UM COLECIONADOR PODE comprar arte seguindo seu próprio gosto, mas estará perdendo uma parte bem interessante que é a conexão da arte com a literatura e com a filosofia, o seu diálogo com as questões da vida dos artistas e de seus contemporâneos, a beleza das visões alternativas do mundo. Colecionar arte é também colecionar informações, é passear pelas referências em busca de saber mais e encontrar sentidos, relações.

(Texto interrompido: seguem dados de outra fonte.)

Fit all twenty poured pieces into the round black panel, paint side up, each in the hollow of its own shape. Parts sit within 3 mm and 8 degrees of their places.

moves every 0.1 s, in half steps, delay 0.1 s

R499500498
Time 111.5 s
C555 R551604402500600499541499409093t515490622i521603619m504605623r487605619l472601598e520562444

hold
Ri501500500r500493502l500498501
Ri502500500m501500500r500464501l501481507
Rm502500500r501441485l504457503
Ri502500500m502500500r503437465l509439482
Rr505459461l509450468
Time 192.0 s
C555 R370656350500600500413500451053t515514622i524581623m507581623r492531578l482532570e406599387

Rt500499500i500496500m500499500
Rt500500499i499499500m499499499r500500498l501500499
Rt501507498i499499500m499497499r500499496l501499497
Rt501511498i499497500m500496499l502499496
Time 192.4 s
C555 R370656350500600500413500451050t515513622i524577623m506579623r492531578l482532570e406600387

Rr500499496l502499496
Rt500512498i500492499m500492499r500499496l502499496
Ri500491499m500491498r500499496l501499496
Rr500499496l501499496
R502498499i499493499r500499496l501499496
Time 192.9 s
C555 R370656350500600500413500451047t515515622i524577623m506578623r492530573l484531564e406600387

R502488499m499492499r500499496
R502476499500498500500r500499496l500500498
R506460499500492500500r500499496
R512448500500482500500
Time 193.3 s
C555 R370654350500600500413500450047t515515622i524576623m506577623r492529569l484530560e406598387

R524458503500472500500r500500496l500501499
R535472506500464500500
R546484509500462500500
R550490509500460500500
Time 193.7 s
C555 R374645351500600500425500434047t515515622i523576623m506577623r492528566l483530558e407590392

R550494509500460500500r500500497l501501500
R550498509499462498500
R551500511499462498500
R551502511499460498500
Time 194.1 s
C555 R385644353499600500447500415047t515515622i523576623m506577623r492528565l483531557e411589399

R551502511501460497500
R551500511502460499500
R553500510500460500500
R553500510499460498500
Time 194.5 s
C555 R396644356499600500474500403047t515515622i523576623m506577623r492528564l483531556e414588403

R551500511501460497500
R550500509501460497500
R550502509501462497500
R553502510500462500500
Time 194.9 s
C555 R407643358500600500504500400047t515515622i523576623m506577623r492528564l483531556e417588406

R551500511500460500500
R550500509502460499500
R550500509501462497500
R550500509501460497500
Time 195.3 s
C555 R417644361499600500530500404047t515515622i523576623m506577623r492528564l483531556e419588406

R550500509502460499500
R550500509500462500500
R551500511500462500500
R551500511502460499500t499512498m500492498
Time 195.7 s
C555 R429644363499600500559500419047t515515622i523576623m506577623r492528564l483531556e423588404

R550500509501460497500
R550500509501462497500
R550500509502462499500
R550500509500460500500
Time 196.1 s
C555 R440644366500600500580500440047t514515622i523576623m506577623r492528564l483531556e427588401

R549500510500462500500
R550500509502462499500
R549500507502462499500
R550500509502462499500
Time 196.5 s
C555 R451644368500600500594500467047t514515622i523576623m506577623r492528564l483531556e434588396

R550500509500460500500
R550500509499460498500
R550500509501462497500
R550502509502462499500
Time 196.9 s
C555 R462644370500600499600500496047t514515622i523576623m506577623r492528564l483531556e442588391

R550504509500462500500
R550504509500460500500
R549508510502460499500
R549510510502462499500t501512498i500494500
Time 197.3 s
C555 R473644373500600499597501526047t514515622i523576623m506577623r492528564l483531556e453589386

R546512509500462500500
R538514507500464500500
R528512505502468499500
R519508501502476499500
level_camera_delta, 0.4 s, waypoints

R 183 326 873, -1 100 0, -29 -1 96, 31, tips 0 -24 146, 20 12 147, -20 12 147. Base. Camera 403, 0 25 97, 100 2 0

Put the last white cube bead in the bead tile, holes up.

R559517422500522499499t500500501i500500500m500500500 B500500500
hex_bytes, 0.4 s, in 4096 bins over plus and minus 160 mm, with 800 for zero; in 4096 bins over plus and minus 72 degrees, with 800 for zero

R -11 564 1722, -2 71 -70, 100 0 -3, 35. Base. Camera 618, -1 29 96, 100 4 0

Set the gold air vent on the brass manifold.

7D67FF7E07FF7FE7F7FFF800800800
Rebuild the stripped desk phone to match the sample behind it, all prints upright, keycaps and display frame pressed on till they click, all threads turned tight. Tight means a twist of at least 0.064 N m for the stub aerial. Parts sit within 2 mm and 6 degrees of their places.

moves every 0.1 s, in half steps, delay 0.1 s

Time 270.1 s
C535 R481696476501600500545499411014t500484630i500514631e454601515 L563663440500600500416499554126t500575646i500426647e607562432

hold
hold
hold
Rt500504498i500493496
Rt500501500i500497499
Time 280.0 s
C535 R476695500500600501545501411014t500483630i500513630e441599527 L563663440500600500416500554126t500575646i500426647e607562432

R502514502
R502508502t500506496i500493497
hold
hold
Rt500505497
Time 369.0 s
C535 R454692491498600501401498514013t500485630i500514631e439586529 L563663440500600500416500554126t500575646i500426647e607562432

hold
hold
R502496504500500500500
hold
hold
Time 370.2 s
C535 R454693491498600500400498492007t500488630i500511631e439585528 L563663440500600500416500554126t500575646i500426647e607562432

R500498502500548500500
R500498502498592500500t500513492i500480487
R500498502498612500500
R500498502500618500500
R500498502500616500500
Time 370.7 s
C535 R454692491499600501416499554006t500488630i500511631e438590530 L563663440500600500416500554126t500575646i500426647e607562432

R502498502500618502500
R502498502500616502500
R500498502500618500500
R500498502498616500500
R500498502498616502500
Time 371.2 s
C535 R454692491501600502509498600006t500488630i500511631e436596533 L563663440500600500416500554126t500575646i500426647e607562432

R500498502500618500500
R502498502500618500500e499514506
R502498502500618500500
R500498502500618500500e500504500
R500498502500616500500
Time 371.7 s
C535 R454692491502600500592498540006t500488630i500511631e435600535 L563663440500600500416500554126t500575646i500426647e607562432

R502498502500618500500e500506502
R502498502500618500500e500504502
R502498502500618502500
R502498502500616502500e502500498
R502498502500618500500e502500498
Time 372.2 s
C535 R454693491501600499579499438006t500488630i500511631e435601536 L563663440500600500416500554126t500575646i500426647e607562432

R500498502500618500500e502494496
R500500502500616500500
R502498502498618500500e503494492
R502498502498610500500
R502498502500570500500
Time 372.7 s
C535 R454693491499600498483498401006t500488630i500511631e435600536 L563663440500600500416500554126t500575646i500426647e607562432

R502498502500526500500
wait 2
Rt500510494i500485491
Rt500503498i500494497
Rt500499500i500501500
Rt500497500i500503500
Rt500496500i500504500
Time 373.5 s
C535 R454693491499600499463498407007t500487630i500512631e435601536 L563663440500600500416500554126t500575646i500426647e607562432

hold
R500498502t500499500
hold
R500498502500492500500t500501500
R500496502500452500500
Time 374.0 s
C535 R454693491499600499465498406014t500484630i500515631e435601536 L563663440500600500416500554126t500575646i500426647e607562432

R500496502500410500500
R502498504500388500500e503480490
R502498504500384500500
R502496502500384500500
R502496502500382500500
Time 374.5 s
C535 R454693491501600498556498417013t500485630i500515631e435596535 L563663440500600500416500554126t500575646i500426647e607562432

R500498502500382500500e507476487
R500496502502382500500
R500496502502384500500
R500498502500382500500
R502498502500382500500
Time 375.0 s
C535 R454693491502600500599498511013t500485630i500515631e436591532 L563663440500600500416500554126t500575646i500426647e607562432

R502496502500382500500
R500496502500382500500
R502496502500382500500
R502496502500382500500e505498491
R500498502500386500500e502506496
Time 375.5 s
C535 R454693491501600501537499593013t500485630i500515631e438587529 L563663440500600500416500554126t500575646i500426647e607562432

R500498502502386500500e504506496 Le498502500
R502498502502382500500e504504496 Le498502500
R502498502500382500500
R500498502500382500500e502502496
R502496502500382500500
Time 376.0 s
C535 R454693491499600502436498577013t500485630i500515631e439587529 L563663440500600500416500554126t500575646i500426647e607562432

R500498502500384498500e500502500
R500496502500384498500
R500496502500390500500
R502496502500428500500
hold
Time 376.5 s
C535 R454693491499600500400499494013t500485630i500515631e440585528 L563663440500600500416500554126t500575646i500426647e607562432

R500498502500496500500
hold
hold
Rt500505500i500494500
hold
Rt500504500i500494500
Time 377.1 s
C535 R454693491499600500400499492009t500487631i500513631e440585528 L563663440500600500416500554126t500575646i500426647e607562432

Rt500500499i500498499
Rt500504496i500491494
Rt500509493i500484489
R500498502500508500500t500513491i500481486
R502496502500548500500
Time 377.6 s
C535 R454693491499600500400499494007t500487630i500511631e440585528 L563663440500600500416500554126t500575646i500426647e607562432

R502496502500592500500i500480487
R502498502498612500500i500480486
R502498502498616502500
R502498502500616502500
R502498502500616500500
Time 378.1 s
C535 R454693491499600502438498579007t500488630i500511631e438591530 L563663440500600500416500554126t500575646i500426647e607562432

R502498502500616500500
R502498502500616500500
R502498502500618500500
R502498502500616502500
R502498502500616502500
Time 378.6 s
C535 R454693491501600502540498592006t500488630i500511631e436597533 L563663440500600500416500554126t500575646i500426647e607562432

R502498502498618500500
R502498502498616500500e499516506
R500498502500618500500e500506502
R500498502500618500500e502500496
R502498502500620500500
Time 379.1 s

A Coleção Calmon-Stock, que o público poderá ver agora em Corpos, letras e alguns animais se presta, maravilhosamente, como exemplo desse caminho. Trata-se de uma coleção que se formou a partir de muitos movimentos, uma busca de informações aqui, um contato ali e uma dica acolá, realizados pelos colecionadores contando apenas com seu amor pela arte e a disposição incansável dos amantes. Não há, nesta coleção, o dedo especialista de curadores, consultores e outros entendidos. Há, sim, muita curiosidade e ouvidos atentos, muito interesse pelo universo dos outros, especialmente dos artistas.

Aos poucos, os colecionadores de Corpos, letras e alguns animais garimparam artistas jovens e nem tão jovens, mas que ainda possuem obras acessíveis, e foram desvendando as influências desses artistas, buscando fios de meadas, sentindo o diálogo das obras, a ponto de criarem uma unidade que agora se vê exposta nas lindas páginas deste livro. A Coleção Calmon-Stock e sua trajetória nos ensina que as coleções não precisam de muito para surgir, apenas desejo.


ALEXANDRE RIBENBOIM é empreendedor e consultor. Nessa de ser consultor, trabalhou bastante com o mercado de arte e começou a sua própria coleçãozinha.